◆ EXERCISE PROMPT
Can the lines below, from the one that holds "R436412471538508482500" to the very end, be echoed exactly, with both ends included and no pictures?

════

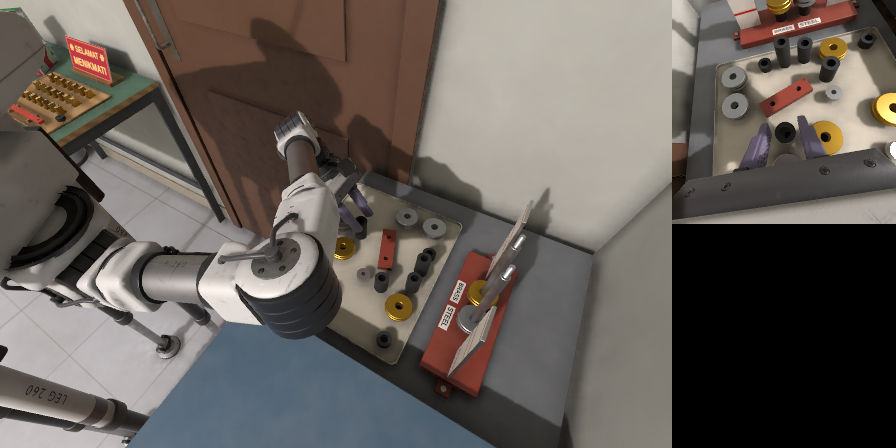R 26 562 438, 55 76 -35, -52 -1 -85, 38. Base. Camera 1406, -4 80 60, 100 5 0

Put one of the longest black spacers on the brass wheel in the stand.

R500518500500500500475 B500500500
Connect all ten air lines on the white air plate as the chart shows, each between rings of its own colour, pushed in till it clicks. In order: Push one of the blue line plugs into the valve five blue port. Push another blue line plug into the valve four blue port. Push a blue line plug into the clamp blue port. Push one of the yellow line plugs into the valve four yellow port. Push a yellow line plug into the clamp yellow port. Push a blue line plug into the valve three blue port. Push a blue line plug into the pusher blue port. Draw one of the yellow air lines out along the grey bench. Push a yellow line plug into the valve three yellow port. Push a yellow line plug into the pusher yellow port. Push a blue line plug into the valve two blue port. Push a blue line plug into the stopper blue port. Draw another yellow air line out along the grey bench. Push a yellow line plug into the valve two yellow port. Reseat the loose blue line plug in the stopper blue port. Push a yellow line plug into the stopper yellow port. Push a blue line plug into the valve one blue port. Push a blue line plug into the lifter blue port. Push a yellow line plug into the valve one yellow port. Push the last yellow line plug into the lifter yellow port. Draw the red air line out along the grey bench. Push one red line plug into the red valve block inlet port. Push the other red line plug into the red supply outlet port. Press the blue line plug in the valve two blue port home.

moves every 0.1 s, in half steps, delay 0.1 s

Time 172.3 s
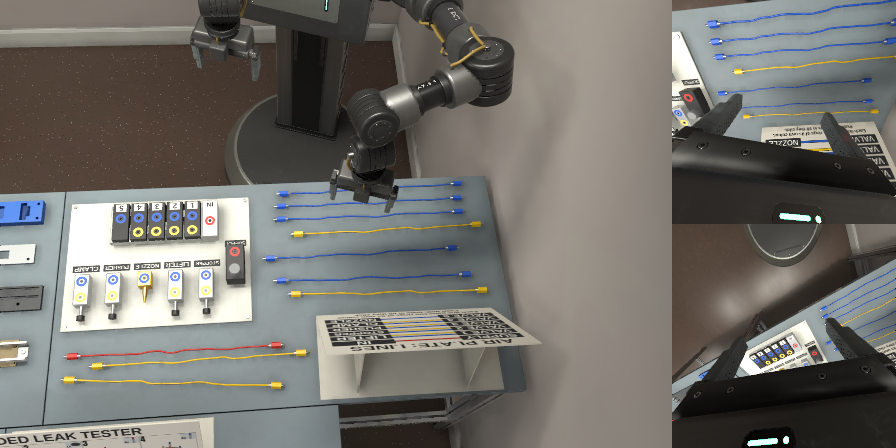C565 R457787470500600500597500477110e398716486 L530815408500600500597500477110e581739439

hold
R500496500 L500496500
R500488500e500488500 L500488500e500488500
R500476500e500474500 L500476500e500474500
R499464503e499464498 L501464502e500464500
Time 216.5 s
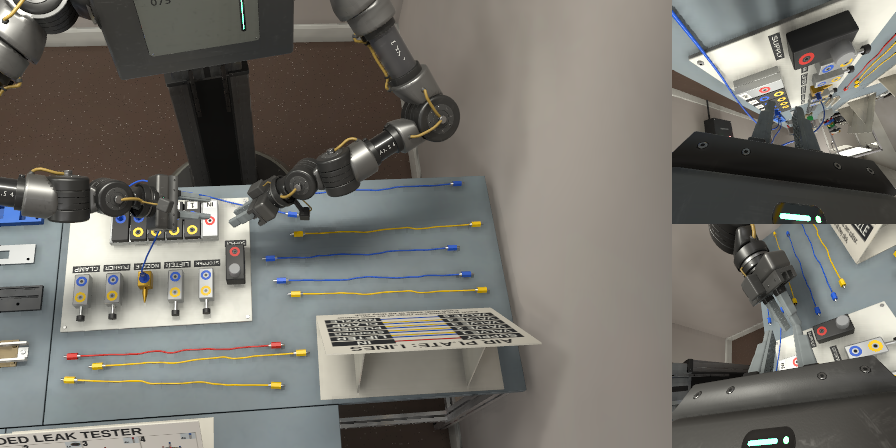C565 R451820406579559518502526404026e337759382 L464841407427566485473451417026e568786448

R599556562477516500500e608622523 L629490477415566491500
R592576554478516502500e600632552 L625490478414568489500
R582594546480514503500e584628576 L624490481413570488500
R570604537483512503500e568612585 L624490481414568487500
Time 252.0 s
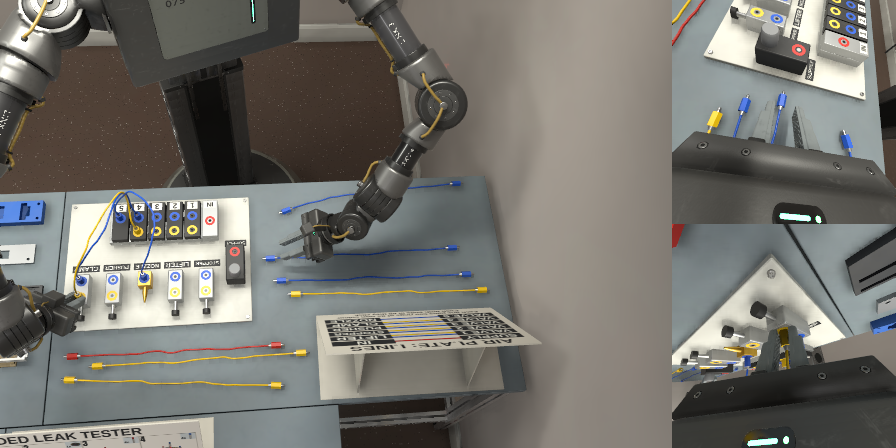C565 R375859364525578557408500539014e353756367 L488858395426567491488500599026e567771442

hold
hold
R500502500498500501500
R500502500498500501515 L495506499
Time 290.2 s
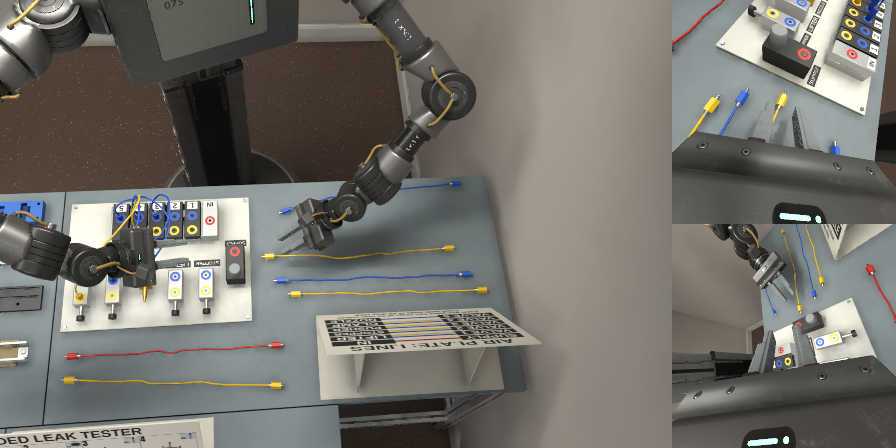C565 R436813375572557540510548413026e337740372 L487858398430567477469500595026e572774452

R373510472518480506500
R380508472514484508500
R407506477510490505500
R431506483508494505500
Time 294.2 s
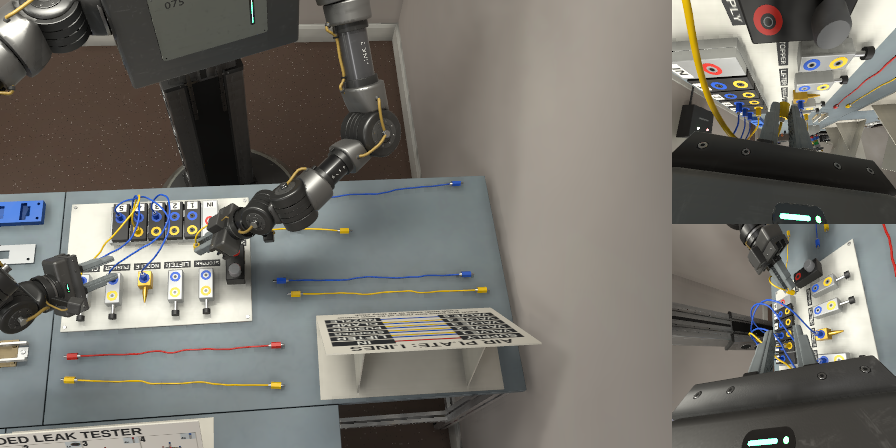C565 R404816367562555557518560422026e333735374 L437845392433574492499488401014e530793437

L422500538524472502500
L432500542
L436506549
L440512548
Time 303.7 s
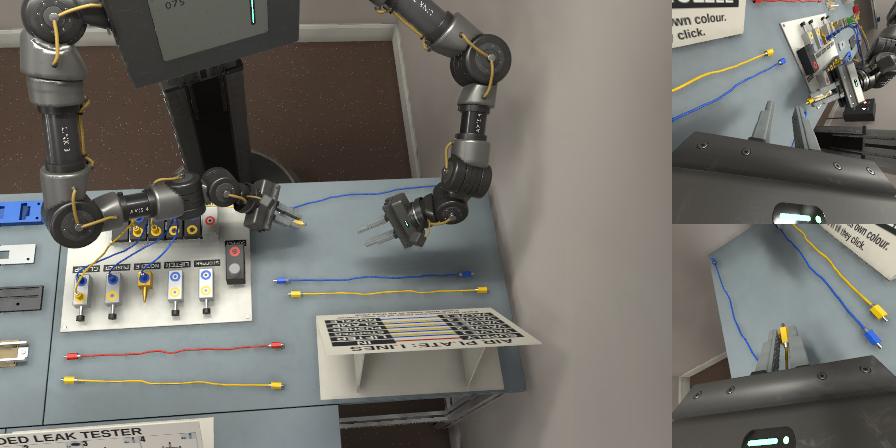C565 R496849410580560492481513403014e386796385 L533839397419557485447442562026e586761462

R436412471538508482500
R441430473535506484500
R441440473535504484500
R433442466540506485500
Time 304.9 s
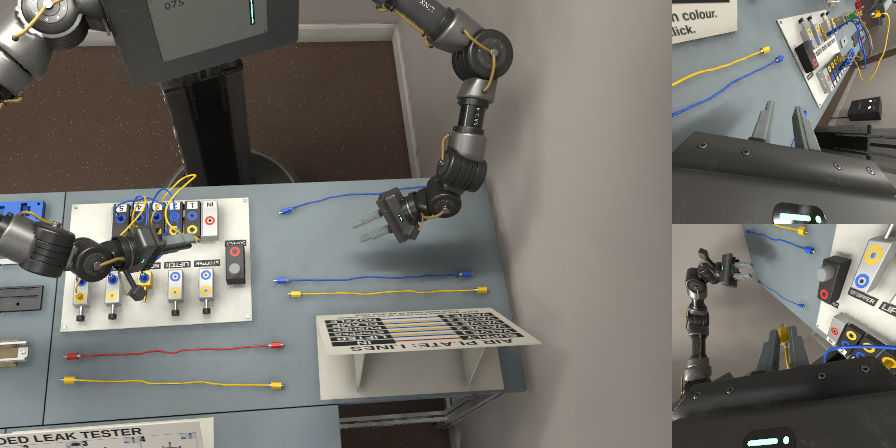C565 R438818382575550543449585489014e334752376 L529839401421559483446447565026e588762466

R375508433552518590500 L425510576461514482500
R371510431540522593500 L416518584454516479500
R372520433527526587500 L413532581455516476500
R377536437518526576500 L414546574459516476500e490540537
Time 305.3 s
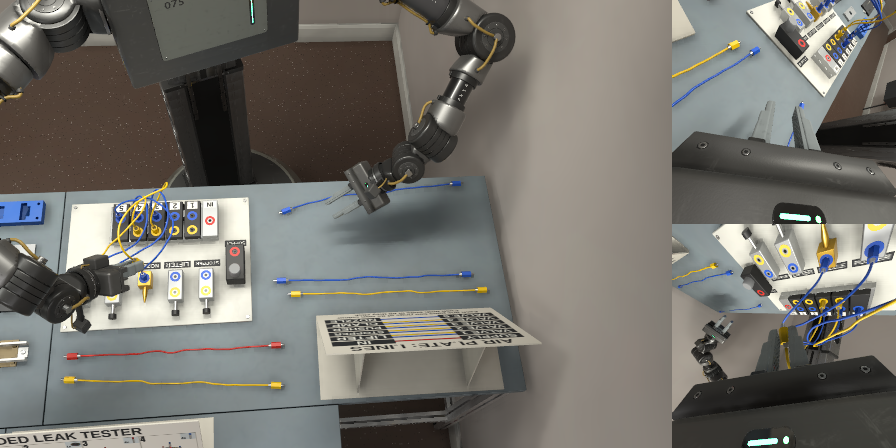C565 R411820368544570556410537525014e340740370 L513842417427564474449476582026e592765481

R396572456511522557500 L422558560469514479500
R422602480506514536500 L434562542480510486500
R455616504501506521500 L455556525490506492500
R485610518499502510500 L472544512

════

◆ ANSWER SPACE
R436412471538508482500
R441430473535506484500
R441440473535504484500
R433442466540506485500
Time 304.9 s
C565 R438818382575550543449585489014e334752376 L529839401421559483446447565026e588762466

R375508433552518590500 L425510576461514482500
R371510431540522593500 L416518584454516479500
R372520433527526587500 L413532581455516476500
R377536437518526576500 L414546574459516476500e490540537
Time 305.3 s
C565 R411820368544570556410537525014e340740370 L513842417427564474449476582026e592765481

R396572456511522557500 L422558560469514479500
R422602480506514536500 L434562542480510486500
R455616504501506521500 L455556525490506492500
R485610518499502510500 L472544512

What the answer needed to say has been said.